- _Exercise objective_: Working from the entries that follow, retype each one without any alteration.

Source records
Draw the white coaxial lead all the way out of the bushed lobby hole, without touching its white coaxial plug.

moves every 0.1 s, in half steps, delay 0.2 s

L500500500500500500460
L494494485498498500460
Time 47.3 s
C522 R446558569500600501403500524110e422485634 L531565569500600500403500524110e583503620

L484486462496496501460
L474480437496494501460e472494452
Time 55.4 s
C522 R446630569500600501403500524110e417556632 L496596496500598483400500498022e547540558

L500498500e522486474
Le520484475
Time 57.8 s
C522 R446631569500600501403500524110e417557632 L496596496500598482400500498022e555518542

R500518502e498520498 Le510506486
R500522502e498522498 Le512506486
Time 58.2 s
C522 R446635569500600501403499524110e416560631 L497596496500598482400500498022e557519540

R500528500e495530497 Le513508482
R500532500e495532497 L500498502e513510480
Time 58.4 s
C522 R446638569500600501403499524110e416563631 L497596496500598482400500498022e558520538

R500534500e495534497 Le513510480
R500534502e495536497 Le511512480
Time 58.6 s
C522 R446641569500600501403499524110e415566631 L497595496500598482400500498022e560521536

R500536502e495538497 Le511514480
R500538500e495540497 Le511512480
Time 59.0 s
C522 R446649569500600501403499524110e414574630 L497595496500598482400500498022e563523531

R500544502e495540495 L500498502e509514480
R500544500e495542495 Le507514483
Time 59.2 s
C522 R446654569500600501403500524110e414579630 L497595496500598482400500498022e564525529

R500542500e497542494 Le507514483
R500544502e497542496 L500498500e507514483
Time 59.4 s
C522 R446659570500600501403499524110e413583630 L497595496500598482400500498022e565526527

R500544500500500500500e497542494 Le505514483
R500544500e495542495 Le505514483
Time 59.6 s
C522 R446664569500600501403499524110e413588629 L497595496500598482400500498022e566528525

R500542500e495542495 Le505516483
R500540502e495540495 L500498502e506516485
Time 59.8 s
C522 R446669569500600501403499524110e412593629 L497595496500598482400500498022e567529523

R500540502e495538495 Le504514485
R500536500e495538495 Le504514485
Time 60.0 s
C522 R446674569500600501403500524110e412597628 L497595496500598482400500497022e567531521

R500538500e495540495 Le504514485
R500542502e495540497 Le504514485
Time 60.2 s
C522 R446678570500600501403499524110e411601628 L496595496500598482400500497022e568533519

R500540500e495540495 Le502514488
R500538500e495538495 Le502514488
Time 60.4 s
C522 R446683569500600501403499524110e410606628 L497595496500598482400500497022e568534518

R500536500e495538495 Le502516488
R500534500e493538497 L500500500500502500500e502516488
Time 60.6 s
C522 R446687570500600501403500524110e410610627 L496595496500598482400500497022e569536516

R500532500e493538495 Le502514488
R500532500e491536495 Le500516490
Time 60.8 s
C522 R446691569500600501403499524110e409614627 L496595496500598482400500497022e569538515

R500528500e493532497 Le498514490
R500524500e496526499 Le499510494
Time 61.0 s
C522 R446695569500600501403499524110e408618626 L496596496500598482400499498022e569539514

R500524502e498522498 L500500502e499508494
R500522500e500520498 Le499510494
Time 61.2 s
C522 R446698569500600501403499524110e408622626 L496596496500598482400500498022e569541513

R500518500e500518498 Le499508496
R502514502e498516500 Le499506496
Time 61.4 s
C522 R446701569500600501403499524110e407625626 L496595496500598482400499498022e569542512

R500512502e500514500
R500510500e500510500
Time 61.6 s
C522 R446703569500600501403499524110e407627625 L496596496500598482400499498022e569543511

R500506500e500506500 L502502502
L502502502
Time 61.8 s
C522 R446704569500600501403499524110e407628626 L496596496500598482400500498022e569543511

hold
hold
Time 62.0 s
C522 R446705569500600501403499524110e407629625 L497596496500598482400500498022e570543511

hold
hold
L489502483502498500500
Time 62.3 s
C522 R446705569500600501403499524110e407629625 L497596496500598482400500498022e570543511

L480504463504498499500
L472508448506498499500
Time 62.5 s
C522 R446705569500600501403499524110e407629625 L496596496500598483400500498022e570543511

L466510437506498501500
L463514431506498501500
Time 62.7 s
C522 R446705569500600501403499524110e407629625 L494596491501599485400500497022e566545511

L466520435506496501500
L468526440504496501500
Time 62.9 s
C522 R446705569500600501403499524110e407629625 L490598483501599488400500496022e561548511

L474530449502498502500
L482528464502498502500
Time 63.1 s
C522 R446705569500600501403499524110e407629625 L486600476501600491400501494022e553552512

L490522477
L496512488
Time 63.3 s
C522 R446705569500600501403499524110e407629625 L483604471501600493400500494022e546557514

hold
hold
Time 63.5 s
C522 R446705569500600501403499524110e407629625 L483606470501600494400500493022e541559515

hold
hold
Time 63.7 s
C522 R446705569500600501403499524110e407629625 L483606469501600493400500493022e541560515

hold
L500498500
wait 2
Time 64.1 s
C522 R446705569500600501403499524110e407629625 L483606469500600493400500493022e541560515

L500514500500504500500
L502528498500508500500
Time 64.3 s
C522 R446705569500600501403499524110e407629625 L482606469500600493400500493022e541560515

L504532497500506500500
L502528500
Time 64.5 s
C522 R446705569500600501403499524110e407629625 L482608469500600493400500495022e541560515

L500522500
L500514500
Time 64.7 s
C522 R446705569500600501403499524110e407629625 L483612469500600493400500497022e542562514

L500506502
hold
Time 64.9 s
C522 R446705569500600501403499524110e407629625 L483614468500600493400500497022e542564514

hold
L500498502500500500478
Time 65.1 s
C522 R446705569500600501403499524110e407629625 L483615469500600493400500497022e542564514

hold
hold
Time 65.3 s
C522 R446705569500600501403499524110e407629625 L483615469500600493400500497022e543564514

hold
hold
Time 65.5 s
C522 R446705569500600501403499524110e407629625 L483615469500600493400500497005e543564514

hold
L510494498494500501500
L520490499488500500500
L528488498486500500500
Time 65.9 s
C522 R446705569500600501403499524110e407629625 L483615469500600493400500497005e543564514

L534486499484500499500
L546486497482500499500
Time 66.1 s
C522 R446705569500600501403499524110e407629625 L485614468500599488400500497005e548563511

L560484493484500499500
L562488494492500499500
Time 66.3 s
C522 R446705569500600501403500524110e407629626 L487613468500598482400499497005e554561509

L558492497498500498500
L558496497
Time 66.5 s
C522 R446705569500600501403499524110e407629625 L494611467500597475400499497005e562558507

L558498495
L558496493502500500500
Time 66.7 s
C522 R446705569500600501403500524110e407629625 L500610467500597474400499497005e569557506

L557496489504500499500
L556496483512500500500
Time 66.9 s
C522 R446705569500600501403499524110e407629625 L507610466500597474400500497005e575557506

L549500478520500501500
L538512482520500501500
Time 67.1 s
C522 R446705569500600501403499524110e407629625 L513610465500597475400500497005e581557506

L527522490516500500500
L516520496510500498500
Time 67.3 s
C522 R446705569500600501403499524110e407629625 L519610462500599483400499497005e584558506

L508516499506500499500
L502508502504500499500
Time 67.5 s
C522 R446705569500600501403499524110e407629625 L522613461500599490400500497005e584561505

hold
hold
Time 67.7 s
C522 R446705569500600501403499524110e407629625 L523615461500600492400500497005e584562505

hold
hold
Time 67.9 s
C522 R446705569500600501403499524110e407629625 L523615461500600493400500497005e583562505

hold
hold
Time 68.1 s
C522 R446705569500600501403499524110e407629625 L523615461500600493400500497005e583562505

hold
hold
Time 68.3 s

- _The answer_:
Draw the white coaxial lead all the way out of the bushed lobby hole, without touching its white coaxial plug.

moves every 0.1 s, in half steps, delay 0.2 s

L500500500500500500460
L494494485498498500460
Time 47.3 s
C522 R446558569500600501403500524110e422485634 L531565569500600500403500524110e583503620

L484486462496496501460
L474480437496494501460e472494452
Time 55.4 s
C522 R446630569500600501403500524110e417556632 L496596496500598483400500498022e547540558

L500498500e522486474
Le520484475
Time 57.8 s
C522 R446631569500600501403500524110e417557632 L496596496500598482400500498022e555518542

R500518502e498520498 Le510506486
R500522502e498522498 Le512506486
Time 58.2 s
C522 R446635569500600501403499524110e416560631 L497596496500598482400500498022e557519540

R500528500e495530497 Le513508482
R500532500e495532497 L500498502e513510480
Time 58.4 s
C522 R446638569500600501403499524110e416563631 L497596496500598482400500498022e558520538

R500534500e495534497 Le513510480
R500534502e495536497 Le511512480
Time 58.6 s
C522 R446641569500600501403499524110e415566631 L497595496500598482400500498022e560521536

R500536502e495538497 Le511514480
R500538500e495540497 Le511512480
Time 59.0 s
C522 R446649569500600501403499524110e414574630 L497595496500598482400500498022e563523531

R500544502e495540495 L500498502e509514480
R500544500e495542495 Le507514483
Time 59.2 s
C522 R446654569500600501403500524110e414579630 L497595496500598482400500498022e564525529

R500542500e497542494 Le507514483
R500544502e497542496 L500498500e507514483
Time 59.4 s
C522 R446659570500600501403499524110e413583630 L497595496500598482400500498022e565526527

R500544500500500500500e497542494 Le505514483
R500544500e495542495 Le505514483
Time 59.6 s
C522 R446664569500600501403499524110e413588629 L497595496500598482400500498022e566528525

R500542500e495542495 Le505516483
R500540502e495540495 L500498502e506516485
Time 59.8 s
C522 R446669569500600501403499524110e412593629 L497595496500598482400500498022e567529523

R500540502e495538495 Le504514485
R500536500e495538495 Le504514485
Time 60.0 s
C522 R446674569500600501403500524110e412597628 L497595496500598482400500497022e567531521

R500538500e495540495 Le504514485
R500542502e495540497 Le504514485
Time 60.2 s
C522 R446678570500600501403499524110e411601628 L496595496500598482400500497022e568533519

R500540500e495540495 Le502514488
R500538500e495538495 Le502514488
Time 60.4 s
C522 R446683569500600501403499524110e410606628 L497595496500598482400500497022e568534518

R500536500e495538495 Le502516488
R500534500e493538497 L500500500500502500500e502516488
Time 60.6 s
C522 R446687570500600501403500524110e410610627 L496595496500598482400500497022e569536516

R500532500e493538495 Le502514488
R500532500e491536495 Le500516490
Time 60.8 s
C522 R446691569500600501403499524110e409614627 L496595496500598482400500497022e569538515

R500528500e493532497 Le498514490
R500524500e496526499 Le499510494
Time 61.0 s
C522 R446695569500600501403499524110e408618626 L496596496500598482400499498022e569539514

R500524502e498522498 L500500502e499508494
R500522500e500520498 Le499510494
Time 61.2 s
C522 R446698569500600501403499524110e408622626 L496596496500598482400500498022e569541513

R500518500e500518498 Le499508496
R502514502e498516500 Le499506496
Time 61.4 s
C522 R446701569500600501403499524110e407625626 L496595496500598482400499498022e569542512

R500512502e500514500
R500510500e500510500
Time 61.6 s
C522 R446703569500600501403499524110e407627625 L496596496500598482400499498022e569543511

R500506500e500506500 L502502502
L502502502
Time 61.8 s
C522 R446704569500600501403499524110e407628626 L496596496500598482400500498022e569543511

hold
hold
Time 62.0 s
C522 R446705569500600501403499524110e407629625 L497596496500598482400500498022e570543511

hold
hold
L489502483502498500500
Time 62.3 s
C522 R446705569500600501403499524110e407629625 L497596496500598482400500498022e570543511

L480504463504498499500
L472508448506498499500
Time 62.5 s
C522 R446705569500600501403499524110e407629625 L496596496500598483400500498022e570543511

L466510437506498501500
L463514431506498501500
Time 62.7 s
C522 R446705569500600501403499524110e407629625 L494596491501599485400500497022e566545511

L466520435506496501500
L468526440504496501500
Time 62.9 s
C522 R446705569500600501403499524110e407629625 L490598483501599488400500496022e561548511

L474530449502498502500
L482528464502498502500
Time 63.1 s
C522 R446705569500600501403499524110e407629625 L486600476501600491400501494022e553552512

L490522477
L496512488
Time 63.3 s
C522 R446705569500600501403499524110e407629625 L483604471501600493400500494022e546557514

hold
hold
Time 63.5 s
C522 R446705569500600501403499524110e407629625 L483606470501600494400500493022e541559515

hold
hold
Time 63.7 s
C522 R446705569500600501403499524110e407629625 L483606469501600493400500493022e541560515

hold
L500498500
wait 2
Time 64.1 s
C522 R446705569500600501403499524110e407629625 L483606469500600493400500493022e541560515

L500514500500504500500
L502528498500508500500
Time 64.3 s
C522 R446705569500600501403499524110e407629625 L482606469500600493400500493022e541560515

L504532497500506500500
L502528500
Time 64.5 s
C522 R446705569500600501403499524110e407629625 L482608469500600493400500495022e541560515

L500522500
L500514500
Time 64.7 s
C522 R446705569500600501403499524110e407629625 L483612469500600493400500497022e542562514

L500506502
hold
Time 64.9 s
C522 R446705569500600501403499524110e407629625 L483614468500600493400500497022e542564514

hold
L500498502500500500478
Time 65.1 s
C522 R446705569500600501403499524110e407629625 L483615469500600493400500497022e542564514

hold
hold
Time 65.3 s
C522 R446705569500600501403499524110e407629625 L483615469500600493400500497022e543564514

hold
hold
Time 65.5 s
C522 R446705569500600501403499524110e407629625 L483615469500600493400500497005e543564514

hold
L510494498494500501500
L520490499488500500500
L528488498486500500500
Time 65.9 s
C522 R446705569500600501403499524110e407629625 L483615469500600493400500497005e543564514

L534486499484500499500
L546486497482500499500
Time 66.1 s
C522 R446705569500600501403499524110e407629625 L485614468500599488400500497005e548563511

L560484493484500499500
L562488494492500499500
Time 66.3 s
C522 R446705569500600501403500524110e407629626 L487613468500598482400499497005e554561509

L558492497498500498500
L558496497
Time 66.5 s
C522 R446705569500600501403499524110e407629625 L494611467500597475400499497005e562558507

L558498495
L558496493502500500500
Time 66.7 s
C522 R446705569500600501403500524110e407629625 L500610467500597474400499497005e569557506

L557496489504500499500
L556496483512500500500
Time 66.9 s
C522 R446705569500600501403499524110e407629625 L507610466500597474400500497005e575557506

L549500478520500501500
L538512482520500501500
Time 67.1 s
C522 R446705569500600501403499524110e407629625 L513610465500597475400500497005e581557506

L527522490516500500500
L516520496510500498500
Time 67.3 s
C522 R446705569500600501403499524110e407629625 L519610462500599483400499497005e584558506

L508516499506500499500
L502508502504500499500
Time 67.5 s
C522 R446705569500600501403499524110e407629625 L522613461500599490400500497005e584561505

hold
hold
Time 67.7 s
C522 R446705569500600501403499524110e407629625 L523615461500600492400500497005e584562505

hold
hold
Time 67.9 s
C522 R446705569500600501403499524110e407629625 L523615461500600493400500497005e583562505

hold
hold
Time 68.1 s
C522 R446705569500600501403499524110e407629625 L523615461500600493400500497005e583562505

hold
hold
Time 68.3 s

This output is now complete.